According to cosmologists, matter is distributed throughout the Universe not evenly, but in the form of a giant web - threadlike clusters of visible and dark matter interconnected with each other, separated by giant space deserts. These voids and clusters are the result of a kind of "echo" of the Big Bang, the so-called baryonic acoustic oscillations, which distribute matter unevenly throughout the rapidly expanding Universe.

The cosmological theories describing the formation of this web are fairly good at predicting the position and size of modern galaxies, but recently scientists have discovered several serious discrepancies. For example, near our Galaxy, they found an unusual structure, the "Great Repulsive", where there is practically no visible matter. Moreover, it was later revealed that the Milky Way is also located inside the "zone of emptiness", where space can expand faster than in other areas of the Universe.
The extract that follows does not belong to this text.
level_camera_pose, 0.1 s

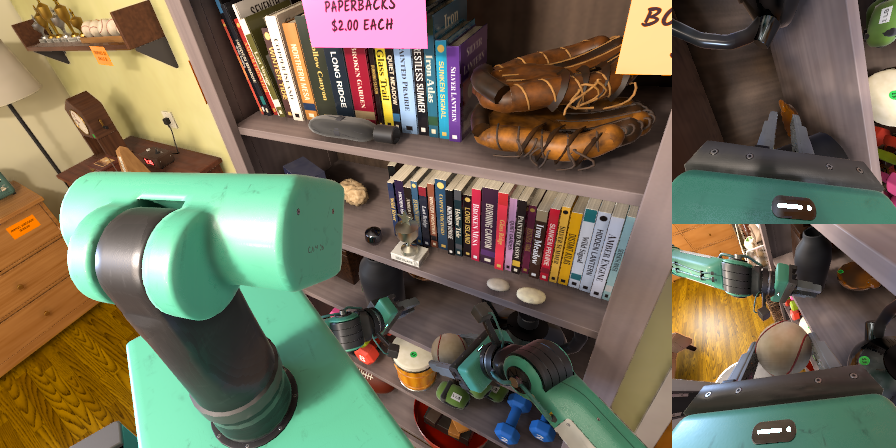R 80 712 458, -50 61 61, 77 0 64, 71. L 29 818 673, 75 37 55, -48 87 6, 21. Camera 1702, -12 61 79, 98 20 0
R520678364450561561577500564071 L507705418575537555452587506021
Furlanetto and his colleagues accidentally discovered another such anomaly, observing with the Subaru telescope the oldest galaxies located about 12 billion light-years from Earth. Astronomers, as Furlanetto notes, have long wondered why the ultraviolet radiation of the brightest and hottest stars in the early Universe (the so-called Lyman glow) is extremely inhomogeneously distributed over the night sky.

There can be two explanations for this. On the one hand, it is quite possible that galaxies and matter were not scattered across the universe as uniformly as the theory shows. On the other hand, some objects or processes can interfere with the movement of the light of these stars, which makes it seem to us that certain parts of the Universe were darker than they really are.

Furlanetto and his colleagues tested these theories by observing such a "hole" in the Lyman glow, located at the junction of the constellations Cetus, Pisces and Aries. With the help of Subaru, scientists have counted the number of quasars (active galactic nuclei) and determined the strength of their ultraviolet glow.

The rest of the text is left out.